TKWO――音楽とともにある人生♪ ファゴット・福井弘康さん Vol.1

日本トップレベルの吹奏楽団として知られる東京佼成ウインドオーケストラ(TKWO)。演奏会をはじめ、ラジオやテレビ出演など、多方面で活躍する。また長年、全日本吹奏楽コンクールの課題曲の参考演奏を行っていることから、特にコンクールを目指す中学生・高校生の憧れの存在でもある。今回は、ファゴット奏者の福井弘康さん。楽器の特徴や、音楽との出合いについて聞いた。

さりげない格好良さ――ファゴットの魅力

――ファゴットとは、どんな楽器ですか?

イタリア語で「木の束」を意味するファゴットは、全長が1.4メートルほどで、1本の木の管を二つに折ったような形状をしています。ですから、実際の管の長さはその楽器の倍くらいあるということになりますね。木管楽器では一番の大きさです。

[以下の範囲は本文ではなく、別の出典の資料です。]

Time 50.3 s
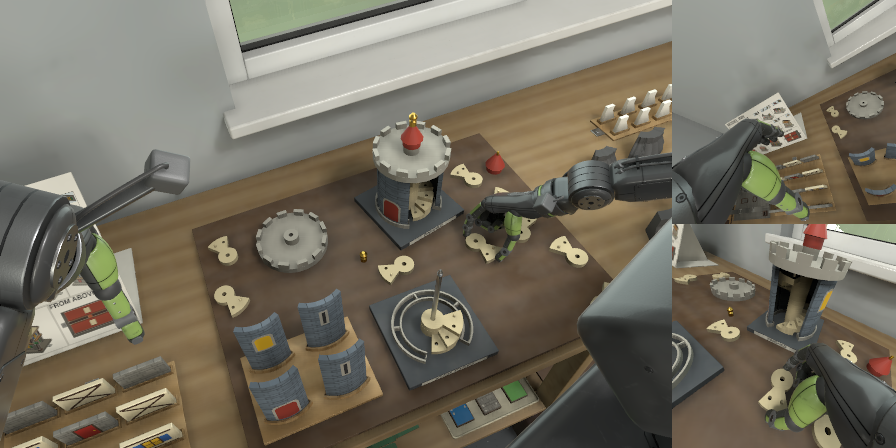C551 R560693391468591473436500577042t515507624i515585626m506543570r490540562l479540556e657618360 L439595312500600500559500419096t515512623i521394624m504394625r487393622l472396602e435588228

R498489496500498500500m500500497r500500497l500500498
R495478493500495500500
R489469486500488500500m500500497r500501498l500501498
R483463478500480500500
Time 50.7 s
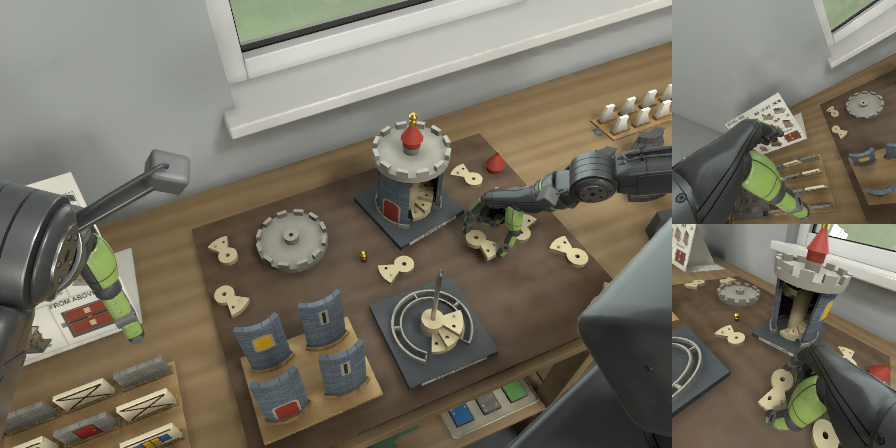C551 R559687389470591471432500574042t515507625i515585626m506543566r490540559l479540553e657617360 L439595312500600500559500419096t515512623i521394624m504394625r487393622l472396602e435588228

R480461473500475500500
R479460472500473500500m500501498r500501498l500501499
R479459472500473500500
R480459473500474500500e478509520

優しく柔らかな音色が魅力的で、ベートーベンはこれを「天からの声」と表現しました。確かに、テノール歌手の歌声のような音色で中低音を奏でますから、ベートーベンはきっと、その響きを神々しく感じたのでしょうね。吹く際には、葦(あし)の茎で出来たリードが必要ですが、クラリネットやサックスのように、1枚のリード(シングルリード)ではなく、2枚のリード(ダブルリード)を震わせて音を出します。

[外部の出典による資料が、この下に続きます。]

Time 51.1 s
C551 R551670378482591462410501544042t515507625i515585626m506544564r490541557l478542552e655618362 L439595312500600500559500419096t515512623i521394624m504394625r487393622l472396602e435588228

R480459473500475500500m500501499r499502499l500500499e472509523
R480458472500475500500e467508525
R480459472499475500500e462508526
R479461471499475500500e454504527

合奏では、トランペットやフルートのように“ひときわ目立つ”といった主旋律を担うことは、他の楽器に比べると少ないかも知れません。楽団の奏でるメロディーが引き立つよう、サポート役を担うことが多い楽器です。決して派手ではないけれど、ファゴットの役割はとても多く、ベース、ハーモニー、リズム、対旋律、メロディーを担う、何でもできる“隠れた万能楽器”です。そういった意味で、なくてはならない存在――そうしたさりげない格好良さが、僕は好きです。

――ファゴットの特徴を教えてください

ギネスブックが認める「世界で一番難しい木管楽器」は、ファゴット……ではありません。同じダブルリードの仕組みで音を出すオーボエです。確かにオーボエも難しい楽器なので、そう言われるのは分かるんですけどね。ただ、「ちょっと待った!」と言わせてください。ファゴットは管楽器で唯一、10本の指を使う楽器なんですよ。特に親指の難しさときたら……。

大半の人が小学校や中学校の音楽でリコーダーを習ったと思いますが、吹く時の指の動かし方を思い出してみてください。右手の親指は楽器を支えるだけで、穴は押さえませんよね。ファゴットには、キー(穴)がこの右手の親指だけで四つ、左手の親指なんて九つもあるんです。もちろん、他の指も全てしっかり動かしますから、「ファゴットを一番難しい木管楽器として認めてもいいんじゃないか」と思うんです。だから、僕は、各地で子供たちに楽器を紹介する時、必ず「誰も教えてくれない秘密だけど、本当は、ファゴットが一番難しいんだ」ってそっと伝えています(笑)。

ファゴットには、左手の親指のキーが9つある

もし、ステージを囲むように観客席が設けられているホールなどで演奏を聴く機会があったら、ファゴット奏者の演奏する姿を後ろから見てみてください。前からだと、指の動きは他の管楽器と同じように見えるかもしれませんが、後ろの親指は休む暇がないほどめちゃくちゃ頑張っています(笑)。楽譜によっては指がつってしまいそうなほどです。軽快にリズムを刻み、どんなにすました表情で演奏していても、楽器の隠れた部分では大忙し。さりげなさの陰に潜む激しさに、ぜひ注目してみてください。